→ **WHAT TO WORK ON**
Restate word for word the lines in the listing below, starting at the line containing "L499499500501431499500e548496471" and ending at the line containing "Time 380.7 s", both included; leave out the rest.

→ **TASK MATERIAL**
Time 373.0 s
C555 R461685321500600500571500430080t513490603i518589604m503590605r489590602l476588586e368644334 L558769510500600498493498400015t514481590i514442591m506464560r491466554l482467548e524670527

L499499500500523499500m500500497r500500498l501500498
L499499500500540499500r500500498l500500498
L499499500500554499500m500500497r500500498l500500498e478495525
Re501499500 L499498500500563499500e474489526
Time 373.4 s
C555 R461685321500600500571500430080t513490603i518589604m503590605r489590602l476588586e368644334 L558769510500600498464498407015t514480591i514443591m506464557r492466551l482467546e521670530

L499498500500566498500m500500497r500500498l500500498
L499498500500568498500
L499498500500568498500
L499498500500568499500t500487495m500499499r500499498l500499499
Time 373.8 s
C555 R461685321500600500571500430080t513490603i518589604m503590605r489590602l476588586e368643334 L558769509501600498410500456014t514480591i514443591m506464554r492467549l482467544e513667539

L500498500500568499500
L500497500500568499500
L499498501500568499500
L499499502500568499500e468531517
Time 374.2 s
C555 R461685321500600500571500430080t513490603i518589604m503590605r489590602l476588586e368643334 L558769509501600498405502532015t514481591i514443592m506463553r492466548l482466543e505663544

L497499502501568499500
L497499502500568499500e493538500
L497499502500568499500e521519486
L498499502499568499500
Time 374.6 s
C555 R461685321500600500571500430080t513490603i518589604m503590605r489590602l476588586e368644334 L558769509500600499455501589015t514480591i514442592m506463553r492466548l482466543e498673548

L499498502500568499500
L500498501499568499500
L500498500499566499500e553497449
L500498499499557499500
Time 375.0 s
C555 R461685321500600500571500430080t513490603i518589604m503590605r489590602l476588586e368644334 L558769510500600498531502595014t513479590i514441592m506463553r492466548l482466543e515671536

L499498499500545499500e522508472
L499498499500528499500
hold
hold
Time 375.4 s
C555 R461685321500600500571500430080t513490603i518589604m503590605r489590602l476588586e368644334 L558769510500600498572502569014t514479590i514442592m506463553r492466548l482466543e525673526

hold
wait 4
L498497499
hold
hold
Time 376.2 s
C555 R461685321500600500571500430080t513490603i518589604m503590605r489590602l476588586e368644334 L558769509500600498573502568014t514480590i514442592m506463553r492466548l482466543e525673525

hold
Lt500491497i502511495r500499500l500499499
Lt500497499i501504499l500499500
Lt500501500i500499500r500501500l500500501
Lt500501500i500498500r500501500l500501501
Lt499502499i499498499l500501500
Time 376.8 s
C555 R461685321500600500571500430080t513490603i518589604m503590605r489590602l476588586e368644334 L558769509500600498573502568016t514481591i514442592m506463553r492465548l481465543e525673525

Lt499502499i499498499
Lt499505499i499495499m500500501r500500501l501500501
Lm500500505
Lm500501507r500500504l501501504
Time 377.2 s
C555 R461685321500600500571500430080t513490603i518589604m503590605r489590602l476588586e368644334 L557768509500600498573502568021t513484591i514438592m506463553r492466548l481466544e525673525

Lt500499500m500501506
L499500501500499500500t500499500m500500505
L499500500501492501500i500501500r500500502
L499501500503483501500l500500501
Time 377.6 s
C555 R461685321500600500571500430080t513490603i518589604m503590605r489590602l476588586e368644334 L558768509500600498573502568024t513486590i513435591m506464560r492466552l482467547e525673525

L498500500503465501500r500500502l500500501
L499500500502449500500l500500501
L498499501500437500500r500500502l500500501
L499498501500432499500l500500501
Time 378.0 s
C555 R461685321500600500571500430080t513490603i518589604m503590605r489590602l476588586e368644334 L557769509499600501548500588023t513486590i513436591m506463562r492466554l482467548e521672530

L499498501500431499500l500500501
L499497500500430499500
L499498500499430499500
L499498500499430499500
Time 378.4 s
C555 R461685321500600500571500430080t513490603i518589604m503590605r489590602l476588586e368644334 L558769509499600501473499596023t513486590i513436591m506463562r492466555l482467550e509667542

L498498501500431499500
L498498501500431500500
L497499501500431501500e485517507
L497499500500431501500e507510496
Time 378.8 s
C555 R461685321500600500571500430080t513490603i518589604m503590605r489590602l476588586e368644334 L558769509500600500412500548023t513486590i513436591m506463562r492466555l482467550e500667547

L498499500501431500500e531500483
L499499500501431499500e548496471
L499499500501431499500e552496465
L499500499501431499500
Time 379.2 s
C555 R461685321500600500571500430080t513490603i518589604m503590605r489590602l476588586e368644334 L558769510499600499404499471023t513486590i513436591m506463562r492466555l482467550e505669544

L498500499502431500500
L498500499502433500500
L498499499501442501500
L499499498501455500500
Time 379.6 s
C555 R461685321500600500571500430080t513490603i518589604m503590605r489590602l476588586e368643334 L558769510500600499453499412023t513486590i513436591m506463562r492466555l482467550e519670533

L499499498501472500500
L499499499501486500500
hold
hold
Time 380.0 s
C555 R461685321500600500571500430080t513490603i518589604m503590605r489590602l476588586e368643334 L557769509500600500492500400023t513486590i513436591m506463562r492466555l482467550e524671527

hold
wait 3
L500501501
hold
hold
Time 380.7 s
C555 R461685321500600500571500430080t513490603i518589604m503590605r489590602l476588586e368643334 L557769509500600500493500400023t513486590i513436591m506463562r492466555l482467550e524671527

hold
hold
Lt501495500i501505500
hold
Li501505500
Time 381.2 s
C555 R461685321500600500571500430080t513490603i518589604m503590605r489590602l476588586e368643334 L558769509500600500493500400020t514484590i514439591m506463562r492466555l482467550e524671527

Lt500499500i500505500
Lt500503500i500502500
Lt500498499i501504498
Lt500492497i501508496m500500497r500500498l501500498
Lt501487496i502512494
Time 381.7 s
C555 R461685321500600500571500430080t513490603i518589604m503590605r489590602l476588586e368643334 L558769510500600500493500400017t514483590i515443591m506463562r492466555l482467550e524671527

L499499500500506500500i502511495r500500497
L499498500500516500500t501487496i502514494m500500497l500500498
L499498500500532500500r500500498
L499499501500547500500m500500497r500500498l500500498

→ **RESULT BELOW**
L499499500501431499500e548496471
L499499500501431499500e552496465
L499500499501431499500
Time 379.2 s
C555 R461685321500600500571500430080t513490603i518589604m503590605r489590602l476588586e368644334 L558769510499600499404499471023t513486590i513436591m506463562r492466555l482467550e505669544

L498500499502431500500
L498500499502433500500
L498499499501442501500
L499499498501455500500
Time 379.6 s
C555 R461685321500600500571500430080t513490603i518589604m503590605r489590602l476588586e368643334 L558769510500600499453499412023t513486590i513436591m506463562r492466555l482467550e519670533

L499499498501472500500
L499499499501486500500
hold
hold
Time 380.0 s
C555 R461685321500600500571500430080t513490603i518589604m503590605r489590602l476588586e368643334 L557769509500600500492500400023t513486590i513436591m506463562r492466555l482467550e524671527

hold
wait 3
L500501501
hold
hold
Time 380.7 s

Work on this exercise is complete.